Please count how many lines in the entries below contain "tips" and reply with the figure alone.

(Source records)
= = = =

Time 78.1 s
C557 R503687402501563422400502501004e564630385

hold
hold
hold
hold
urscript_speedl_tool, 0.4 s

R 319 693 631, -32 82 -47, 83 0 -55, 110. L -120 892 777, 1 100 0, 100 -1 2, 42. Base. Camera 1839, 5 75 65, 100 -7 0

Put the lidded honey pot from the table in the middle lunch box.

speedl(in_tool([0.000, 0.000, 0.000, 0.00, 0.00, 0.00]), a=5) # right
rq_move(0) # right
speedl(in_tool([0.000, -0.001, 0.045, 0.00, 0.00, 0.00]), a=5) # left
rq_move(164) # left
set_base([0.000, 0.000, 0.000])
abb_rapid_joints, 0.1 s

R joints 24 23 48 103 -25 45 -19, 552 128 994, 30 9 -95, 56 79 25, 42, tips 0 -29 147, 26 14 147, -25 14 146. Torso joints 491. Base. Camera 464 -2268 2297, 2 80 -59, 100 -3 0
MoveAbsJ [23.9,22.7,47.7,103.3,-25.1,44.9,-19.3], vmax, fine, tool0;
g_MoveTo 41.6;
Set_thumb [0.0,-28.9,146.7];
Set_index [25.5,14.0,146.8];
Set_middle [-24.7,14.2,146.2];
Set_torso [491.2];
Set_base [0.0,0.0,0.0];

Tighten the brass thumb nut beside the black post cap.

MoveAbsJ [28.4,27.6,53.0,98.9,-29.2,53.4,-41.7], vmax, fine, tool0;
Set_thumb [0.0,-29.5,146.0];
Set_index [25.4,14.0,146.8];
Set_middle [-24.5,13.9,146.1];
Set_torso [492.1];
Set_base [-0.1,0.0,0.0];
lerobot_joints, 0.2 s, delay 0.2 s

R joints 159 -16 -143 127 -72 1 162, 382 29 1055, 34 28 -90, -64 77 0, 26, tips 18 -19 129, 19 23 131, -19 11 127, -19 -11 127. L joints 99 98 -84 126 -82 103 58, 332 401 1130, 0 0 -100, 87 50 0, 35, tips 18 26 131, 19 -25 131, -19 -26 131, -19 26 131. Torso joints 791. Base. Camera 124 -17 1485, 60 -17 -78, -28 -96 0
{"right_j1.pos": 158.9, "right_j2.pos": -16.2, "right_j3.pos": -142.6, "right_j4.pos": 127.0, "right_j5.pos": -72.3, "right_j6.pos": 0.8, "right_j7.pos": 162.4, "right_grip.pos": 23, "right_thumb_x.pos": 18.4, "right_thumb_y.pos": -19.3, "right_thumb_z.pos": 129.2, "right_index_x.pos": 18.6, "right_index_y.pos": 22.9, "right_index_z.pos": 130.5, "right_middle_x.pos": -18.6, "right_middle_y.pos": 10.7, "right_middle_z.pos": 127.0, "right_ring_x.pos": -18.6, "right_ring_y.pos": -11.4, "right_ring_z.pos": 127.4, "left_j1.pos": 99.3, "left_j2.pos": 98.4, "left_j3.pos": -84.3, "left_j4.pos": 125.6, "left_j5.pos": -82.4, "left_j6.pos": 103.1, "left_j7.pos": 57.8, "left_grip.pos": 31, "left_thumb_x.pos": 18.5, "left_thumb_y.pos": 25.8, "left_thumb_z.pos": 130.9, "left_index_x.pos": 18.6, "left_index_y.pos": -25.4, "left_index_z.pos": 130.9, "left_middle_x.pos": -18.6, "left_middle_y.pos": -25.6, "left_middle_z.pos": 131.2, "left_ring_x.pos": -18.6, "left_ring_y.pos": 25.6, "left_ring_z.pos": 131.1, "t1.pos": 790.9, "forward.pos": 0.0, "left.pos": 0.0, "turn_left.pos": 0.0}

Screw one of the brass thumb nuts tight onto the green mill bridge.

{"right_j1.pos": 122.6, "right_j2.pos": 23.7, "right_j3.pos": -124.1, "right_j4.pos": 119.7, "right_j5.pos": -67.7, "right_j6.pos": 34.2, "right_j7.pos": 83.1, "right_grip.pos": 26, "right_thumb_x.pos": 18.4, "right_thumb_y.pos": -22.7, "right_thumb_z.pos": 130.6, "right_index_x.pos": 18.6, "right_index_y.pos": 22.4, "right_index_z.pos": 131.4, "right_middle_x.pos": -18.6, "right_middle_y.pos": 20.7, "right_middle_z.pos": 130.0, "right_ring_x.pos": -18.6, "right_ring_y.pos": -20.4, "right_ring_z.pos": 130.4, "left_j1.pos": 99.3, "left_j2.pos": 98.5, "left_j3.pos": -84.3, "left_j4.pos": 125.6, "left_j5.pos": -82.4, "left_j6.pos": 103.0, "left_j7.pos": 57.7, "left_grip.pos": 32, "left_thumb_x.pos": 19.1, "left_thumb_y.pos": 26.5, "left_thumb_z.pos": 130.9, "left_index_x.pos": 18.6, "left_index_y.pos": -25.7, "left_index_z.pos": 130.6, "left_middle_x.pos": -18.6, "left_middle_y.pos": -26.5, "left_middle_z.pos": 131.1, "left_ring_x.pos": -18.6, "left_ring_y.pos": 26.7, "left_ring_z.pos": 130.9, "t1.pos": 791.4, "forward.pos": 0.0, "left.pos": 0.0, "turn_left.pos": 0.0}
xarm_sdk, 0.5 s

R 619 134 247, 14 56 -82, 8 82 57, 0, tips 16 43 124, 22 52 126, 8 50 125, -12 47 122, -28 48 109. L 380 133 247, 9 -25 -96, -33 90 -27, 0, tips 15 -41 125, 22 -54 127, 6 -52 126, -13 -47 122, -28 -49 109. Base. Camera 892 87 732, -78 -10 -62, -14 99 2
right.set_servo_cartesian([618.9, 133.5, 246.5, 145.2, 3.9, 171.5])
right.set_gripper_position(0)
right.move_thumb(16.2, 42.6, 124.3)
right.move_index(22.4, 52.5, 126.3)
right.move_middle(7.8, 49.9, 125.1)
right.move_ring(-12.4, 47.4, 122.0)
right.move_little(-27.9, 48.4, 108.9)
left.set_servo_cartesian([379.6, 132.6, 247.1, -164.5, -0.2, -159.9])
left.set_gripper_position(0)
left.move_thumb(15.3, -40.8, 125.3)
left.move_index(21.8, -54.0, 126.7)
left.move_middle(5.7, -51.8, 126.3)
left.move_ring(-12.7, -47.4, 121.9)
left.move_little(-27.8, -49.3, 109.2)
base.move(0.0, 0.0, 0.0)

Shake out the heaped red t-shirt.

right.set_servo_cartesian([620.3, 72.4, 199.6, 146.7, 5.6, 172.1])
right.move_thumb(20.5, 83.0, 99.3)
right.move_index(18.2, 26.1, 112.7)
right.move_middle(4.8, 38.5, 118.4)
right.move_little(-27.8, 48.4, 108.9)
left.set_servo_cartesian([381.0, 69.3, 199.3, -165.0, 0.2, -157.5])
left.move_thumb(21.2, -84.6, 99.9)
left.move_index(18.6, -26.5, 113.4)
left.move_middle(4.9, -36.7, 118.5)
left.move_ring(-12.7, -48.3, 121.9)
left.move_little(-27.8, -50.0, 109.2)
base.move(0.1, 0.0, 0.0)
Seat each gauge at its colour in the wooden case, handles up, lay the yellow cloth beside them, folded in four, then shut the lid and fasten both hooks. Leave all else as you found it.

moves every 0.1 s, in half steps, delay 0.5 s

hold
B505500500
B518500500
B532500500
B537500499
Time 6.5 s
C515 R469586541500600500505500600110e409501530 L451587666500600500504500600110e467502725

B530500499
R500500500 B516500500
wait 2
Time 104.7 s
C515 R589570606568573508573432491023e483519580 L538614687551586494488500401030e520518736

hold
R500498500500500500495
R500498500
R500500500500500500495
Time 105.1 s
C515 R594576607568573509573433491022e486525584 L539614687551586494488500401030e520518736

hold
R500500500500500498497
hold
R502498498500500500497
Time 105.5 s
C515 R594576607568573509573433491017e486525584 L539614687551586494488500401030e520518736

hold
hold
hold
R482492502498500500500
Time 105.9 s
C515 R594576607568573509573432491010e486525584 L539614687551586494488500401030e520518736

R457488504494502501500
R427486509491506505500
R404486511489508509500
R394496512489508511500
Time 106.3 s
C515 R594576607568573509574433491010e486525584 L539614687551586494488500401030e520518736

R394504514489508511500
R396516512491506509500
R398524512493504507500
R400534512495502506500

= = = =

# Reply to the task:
3